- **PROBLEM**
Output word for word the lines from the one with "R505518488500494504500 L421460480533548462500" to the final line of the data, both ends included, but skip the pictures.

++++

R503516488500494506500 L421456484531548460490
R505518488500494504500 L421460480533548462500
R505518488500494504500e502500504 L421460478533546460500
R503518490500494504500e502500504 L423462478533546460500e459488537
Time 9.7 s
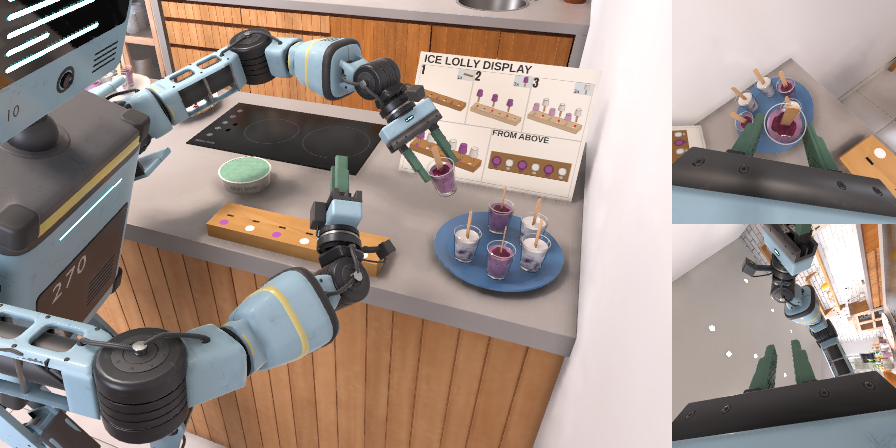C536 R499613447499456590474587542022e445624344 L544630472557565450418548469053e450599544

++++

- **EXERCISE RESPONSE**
R505518488500494504500 L421460480533548462500
R505518488500494504500e502500504 L421460478533546460500
R503518490500494504500e502500504 L423462478533546460500e459488537
Time 9.7 s
C536 R499613447499456590474587542022e445624344 L544630472557565450418548469053e450599544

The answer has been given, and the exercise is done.